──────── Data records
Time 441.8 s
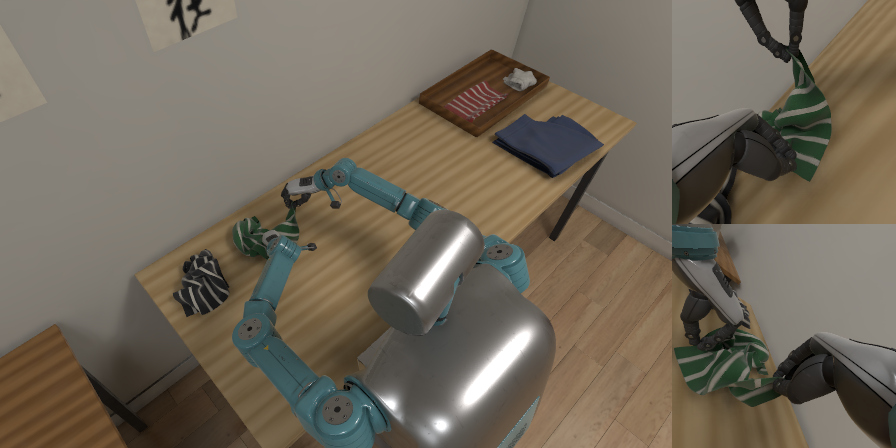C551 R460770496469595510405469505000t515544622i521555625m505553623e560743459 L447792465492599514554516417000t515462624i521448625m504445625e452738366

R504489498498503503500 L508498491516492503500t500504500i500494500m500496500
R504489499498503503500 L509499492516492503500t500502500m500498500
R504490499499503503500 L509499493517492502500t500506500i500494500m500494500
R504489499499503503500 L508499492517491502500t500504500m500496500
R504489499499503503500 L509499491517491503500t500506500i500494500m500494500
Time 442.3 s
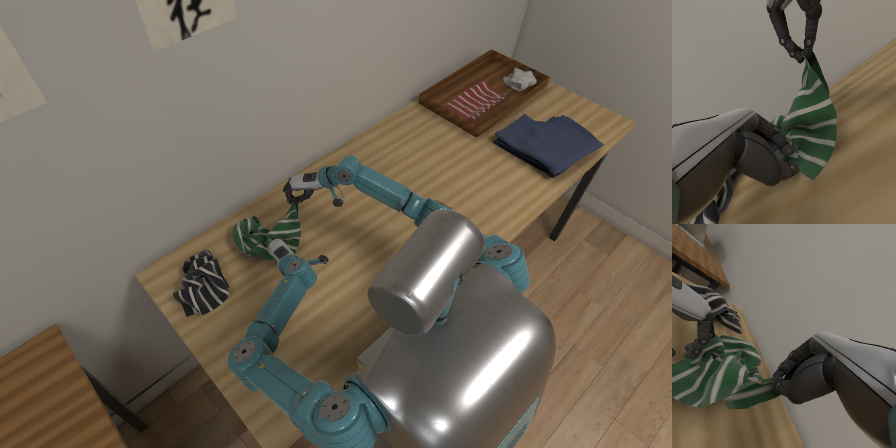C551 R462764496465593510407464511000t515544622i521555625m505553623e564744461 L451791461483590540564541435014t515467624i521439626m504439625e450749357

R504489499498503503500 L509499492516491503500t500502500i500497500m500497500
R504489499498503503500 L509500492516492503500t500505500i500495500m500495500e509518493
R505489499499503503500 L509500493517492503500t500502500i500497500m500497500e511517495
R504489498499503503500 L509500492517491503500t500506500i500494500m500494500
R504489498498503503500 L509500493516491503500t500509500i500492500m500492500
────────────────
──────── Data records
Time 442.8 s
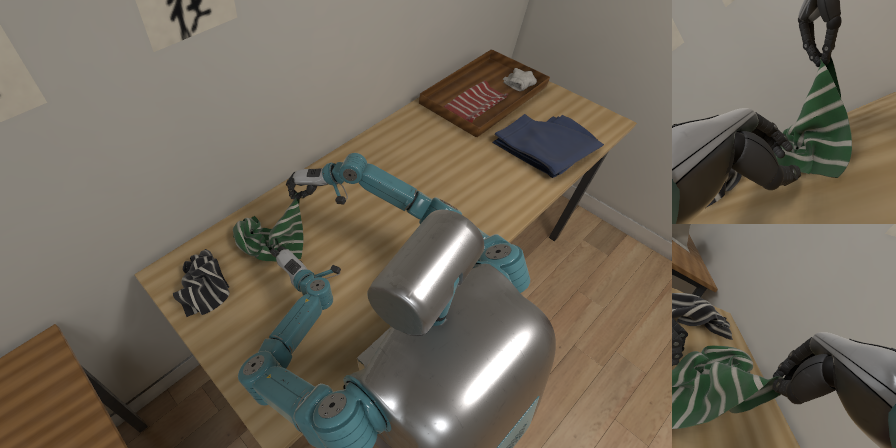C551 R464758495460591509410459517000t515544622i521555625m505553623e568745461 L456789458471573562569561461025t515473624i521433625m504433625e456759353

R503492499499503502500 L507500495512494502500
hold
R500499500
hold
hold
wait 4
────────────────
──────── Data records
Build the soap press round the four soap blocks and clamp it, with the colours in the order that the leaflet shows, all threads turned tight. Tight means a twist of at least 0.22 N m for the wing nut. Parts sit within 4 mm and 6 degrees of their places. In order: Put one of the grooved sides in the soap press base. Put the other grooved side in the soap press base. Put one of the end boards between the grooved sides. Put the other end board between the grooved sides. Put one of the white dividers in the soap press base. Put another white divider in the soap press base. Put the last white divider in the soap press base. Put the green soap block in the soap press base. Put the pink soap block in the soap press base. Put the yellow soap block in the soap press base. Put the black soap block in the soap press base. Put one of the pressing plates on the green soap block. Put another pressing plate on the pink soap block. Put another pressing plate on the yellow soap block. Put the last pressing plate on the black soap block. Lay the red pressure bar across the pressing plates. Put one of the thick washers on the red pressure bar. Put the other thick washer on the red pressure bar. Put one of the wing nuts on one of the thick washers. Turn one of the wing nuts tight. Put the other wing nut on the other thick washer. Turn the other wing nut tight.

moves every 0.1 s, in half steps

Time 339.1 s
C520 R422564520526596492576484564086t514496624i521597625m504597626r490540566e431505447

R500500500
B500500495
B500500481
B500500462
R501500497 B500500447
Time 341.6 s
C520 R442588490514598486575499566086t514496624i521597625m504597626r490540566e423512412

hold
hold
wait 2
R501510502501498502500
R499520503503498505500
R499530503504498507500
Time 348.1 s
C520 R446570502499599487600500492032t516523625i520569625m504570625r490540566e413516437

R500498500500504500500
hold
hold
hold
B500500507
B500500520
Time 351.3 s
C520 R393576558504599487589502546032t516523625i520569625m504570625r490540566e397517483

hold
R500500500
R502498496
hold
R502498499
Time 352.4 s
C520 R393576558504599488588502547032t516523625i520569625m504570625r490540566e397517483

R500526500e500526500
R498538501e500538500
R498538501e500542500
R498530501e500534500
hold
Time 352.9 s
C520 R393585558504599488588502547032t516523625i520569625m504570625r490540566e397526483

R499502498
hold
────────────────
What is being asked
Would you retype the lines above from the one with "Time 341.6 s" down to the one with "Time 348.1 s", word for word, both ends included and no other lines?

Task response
Time 341.6 s
C520 R442588490514598486575499566086t514496624i521597625m504597626r490540566e423512412

hold
hold
wait 2
R501510502501498502500
R499520503503498505500
R499530503504498507500
Time 348.1 s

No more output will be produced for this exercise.